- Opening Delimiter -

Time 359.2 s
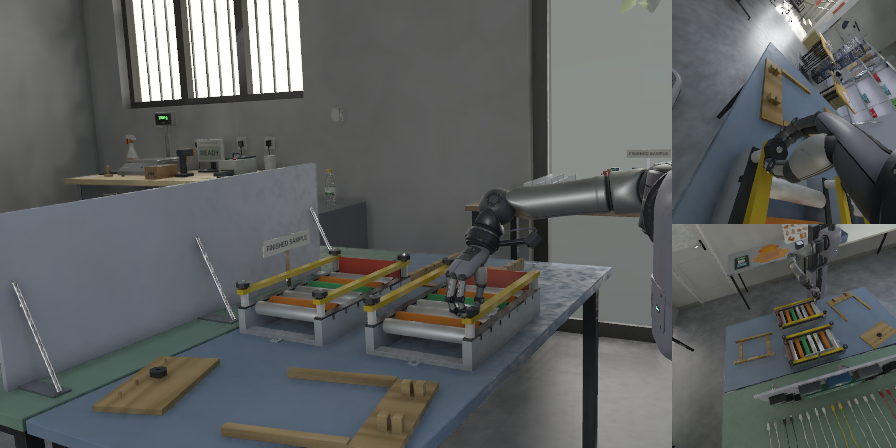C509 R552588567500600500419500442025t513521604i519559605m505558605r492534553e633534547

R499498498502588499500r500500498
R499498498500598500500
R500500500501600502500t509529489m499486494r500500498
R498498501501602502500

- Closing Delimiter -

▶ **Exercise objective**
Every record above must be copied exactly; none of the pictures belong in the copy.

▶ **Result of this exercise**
Time 359.2 s
C509 R552588567500600500419500442025t513521604i519559605m505558605r492534553e633534547

R499498498502588499500r500500498
R499498498500598500500
R500500500501600502500t509529489m499486494r500500498
R498498501501602502500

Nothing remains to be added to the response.